The old man brought forward a sort of footstool and set it in front of the stove and stepped up onto it. He opened the tin and shook a measure of the dull-brown powder into a small saucepan. “Would you do me a favor,” he said, “and go into the scullery there and bring me the bottle of milk that’s in the safe? I’m sick to my soul of climbing up and down on this bloody yoke.”

Quirke did as he was asked. The green-meshed food safe was set into a rectangular hole in the wall so that the air from outside could circulate through it. There were raindrops on the milk bottle. He carried it back to the kitchen and gave it to the old man. “Are you a detective?” the old man asked, watching himself pour the milk into the saucepan.

“No,” Quirke said. “I’m a doctor, sort of.”

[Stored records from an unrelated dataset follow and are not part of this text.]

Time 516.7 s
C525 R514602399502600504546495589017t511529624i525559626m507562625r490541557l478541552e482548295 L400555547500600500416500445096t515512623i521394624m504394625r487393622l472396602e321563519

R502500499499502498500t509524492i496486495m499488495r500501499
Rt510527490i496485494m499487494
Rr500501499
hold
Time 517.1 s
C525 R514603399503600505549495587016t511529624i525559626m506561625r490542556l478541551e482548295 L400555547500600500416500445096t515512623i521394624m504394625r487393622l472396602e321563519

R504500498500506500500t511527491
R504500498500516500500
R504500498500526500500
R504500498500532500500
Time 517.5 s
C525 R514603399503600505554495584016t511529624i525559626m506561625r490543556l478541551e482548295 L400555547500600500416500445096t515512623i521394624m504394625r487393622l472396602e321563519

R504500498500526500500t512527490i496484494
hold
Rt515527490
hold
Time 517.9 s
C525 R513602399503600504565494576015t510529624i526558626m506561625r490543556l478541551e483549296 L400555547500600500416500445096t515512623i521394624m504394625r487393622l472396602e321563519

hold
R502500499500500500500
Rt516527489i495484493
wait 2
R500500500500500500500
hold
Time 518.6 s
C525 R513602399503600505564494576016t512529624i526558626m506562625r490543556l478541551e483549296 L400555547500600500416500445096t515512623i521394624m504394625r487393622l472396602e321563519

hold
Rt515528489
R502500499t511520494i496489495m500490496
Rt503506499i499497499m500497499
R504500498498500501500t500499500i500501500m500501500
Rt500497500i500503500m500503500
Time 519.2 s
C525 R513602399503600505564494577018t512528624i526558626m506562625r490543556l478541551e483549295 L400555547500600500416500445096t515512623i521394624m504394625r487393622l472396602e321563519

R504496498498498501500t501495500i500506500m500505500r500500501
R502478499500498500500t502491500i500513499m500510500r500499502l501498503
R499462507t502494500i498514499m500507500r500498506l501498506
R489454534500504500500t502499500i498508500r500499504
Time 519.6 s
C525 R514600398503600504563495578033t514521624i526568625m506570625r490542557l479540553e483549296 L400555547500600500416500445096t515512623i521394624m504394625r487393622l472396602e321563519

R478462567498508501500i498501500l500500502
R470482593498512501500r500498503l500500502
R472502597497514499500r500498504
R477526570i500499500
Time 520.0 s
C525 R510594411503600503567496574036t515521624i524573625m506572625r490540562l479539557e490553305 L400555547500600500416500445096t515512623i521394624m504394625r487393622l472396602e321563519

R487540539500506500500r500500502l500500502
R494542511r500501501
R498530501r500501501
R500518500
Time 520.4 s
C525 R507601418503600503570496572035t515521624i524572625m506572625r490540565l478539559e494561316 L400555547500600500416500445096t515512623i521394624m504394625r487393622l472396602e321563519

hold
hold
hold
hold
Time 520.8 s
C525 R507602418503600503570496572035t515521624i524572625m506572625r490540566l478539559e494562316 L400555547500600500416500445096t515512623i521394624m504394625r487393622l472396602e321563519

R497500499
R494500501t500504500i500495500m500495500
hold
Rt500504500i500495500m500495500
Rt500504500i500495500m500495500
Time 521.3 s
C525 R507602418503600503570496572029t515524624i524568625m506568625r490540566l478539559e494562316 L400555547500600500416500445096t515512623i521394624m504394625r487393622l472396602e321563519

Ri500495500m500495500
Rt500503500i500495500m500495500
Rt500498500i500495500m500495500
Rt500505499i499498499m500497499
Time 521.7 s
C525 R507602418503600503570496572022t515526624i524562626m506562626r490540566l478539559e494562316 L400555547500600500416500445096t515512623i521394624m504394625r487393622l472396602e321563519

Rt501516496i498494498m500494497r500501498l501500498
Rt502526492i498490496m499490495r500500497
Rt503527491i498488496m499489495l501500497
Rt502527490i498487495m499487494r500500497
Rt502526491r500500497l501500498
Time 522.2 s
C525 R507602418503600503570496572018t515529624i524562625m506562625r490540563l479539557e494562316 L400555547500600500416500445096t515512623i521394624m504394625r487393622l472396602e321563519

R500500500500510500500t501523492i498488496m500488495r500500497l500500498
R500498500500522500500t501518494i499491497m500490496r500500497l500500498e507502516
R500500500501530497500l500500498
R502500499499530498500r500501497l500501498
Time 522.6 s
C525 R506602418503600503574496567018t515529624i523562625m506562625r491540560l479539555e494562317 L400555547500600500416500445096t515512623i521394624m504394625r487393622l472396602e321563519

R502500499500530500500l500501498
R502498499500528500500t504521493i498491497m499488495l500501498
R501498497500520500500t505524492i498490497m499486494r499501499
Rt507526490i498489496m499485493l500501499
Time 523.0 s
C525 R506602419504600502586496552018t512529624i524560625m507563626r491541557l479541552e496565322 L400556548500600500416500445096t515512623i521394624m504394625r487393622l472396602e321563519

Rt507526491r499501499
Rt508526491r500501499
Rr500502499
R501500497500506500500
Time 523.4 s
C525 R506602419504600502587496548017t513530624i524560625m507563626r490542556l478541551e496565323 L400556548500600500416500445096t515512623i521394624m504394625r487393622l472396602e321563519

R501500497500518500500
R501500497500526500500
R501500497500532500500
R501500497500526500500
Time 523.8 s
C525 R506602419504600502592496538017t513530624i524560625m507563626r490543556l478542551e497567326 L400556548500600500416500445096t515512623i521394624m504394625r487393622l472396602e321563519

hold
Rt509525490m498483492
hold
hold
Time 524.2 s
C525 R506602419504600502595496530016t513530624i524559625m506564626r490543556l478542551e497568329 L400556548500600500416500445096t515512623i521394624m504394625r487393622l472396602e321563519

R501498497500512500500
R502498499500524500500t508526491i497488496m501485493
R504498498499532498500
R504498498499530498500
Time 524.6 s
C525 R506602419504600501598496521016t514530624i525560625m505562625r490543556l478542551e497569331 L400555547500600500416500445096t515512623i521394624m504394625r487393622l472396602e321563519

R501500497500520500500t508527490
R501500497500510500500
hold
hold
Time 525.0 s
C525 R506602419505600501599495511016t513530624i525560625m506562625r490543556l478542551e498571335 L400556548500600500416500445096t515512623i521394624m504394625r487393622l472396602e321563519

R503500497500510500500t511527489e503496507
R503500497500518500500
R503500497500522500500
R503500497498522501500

“What sort would that be?”

“Pathologist. Dead people.”

The old man nodded, stirring the mixture in the saucepan with a tarnished metal spoon. “Who was the poor fellow that died?” he asked.

“A reporter—a newspaper reporter.”

“That’s right. I saw it in the papers. Was he some relation of Father Honan’s?”

“Not that I know of.”

“Well well, the poor chap.”

Quirke’s brain was buzzing. He knew he should not have drunk whiskey at this hour of the day. That must be what was wrong with him, that’s what was making his heart pound and his thoughts turn in circles. He wondered again where Hackett was—surely he was not still with Father Dangerfield?